Fingerprinting is one of the mainstays of forensic science, but despite what we see on TV and in movies, analyzing and matching latent prints is a difficult business and still the province of experts. But now scientists from the National Institute of Standards and Technology (NIST) and Michigan State University are using algorithms and machine learning as a way to automate the process and make fingerprint mathcing more efficient.

With fingerprint readers built into smartphones, it seems as if making an automated fingerprint analyzer for forensic scientists would be a doddle. True, if you can get nice, clean, whole prints you can match two together with an overhead projector and a couple of slides. The trouble is that criminals are very inconsiderate and latent prints from crime scenes are typically incomplete, distorted, smudged, or left on patterned surfaces like bank notes that make them hard to read, much less analyze and match.

Because of this, fingerprint analysis is a very human, subjective occupation with experts looking at fingerprints to not only match them against ones in police files, but even to determine if there's enough information to look for a match in the first place.

Current computerized systems can handle fingerprints collected under controlled conditions from all 10 fingers, but don't do too well in the real world.

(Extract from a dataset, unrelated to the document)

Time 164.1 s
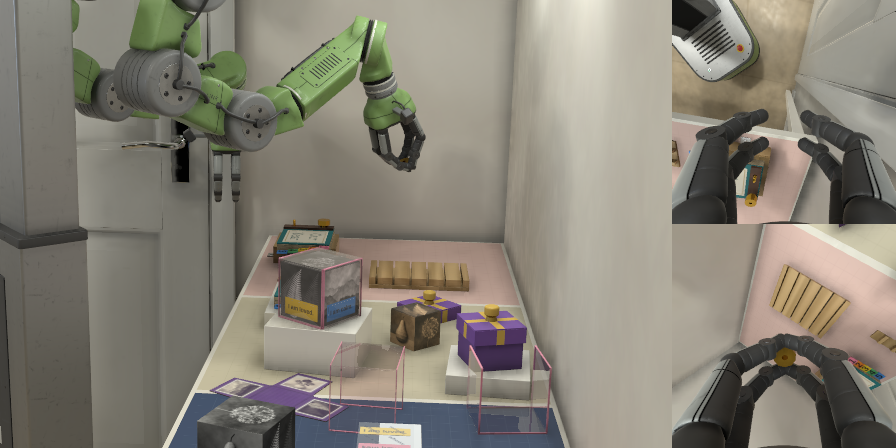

There is the Automated Fingerprint Identification System (AFIS), but if the fingerprints aren't properly vetted for their potential to provide information, the chances of getting back erroneous matches increases greatly.

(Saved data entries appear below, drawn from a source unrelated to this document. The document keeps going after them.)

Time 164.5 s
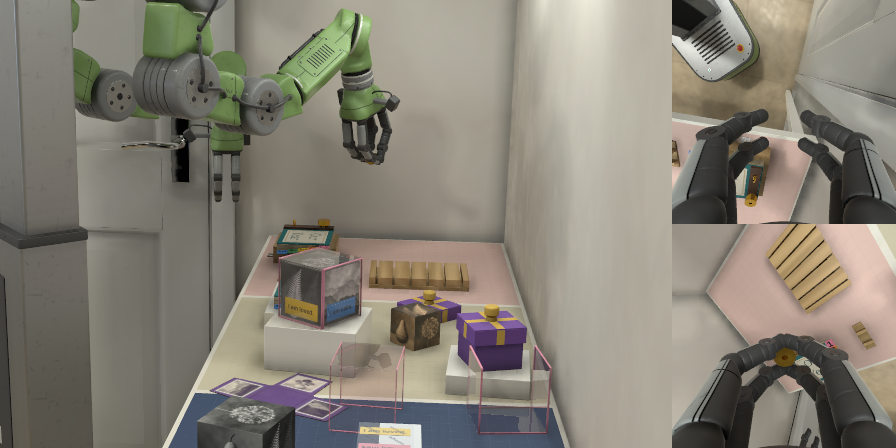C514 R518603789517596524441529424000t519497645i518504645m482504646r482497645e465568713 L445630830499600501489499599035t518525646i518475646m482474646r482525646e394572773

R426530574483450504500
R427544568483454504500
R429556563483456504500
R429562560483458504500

For the NIST/Michigan team, the step of determining if it's worth matching prints looked the most promising to automate with the hope of speeding up the process and cutting down on backlogs. To do this, the researchers turned to 31 fingerprint experts who analyzed 100 latent prints each. The prints were each scored on a scale of 1 to 5 in regard to quality and were then used to train the algorithm using machine learning.

The performance of the system was then tested against a new series of latent prints that the researchers already new the matches for. The scored prints were submitted to AFIS, which was connected to a database of over 250,000 rolled prints that included the latent prints. The results of these searches were scored by correct matches versus the system's quality scores. To allay privacy concerns, the prints from the Michigan State Police database were stripped of all personal information.

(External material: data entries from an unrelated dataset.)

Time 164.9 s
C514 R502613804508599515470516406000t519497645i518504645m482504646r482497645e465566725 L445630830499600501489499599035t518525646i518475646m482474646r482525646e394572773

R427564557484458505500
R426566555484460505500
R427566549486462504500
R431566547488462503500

According to the team, there was a consistent correlation between quality and accuracy, with low-quality scored prints producing more erroneous results. In addition, the scoring algorithm did slightly better than the human experts. Next, the team will try to improve the algorithm and more accurately gauge its error rate by using a larger dataset.

"We've run our algorithm against a database of 250,000 prints, but we need to run it against millions," says Elham Tabassi, a computer engineer at NIST. "An algorithm like this has to be extremely reliable, because lives and liberty are at stake."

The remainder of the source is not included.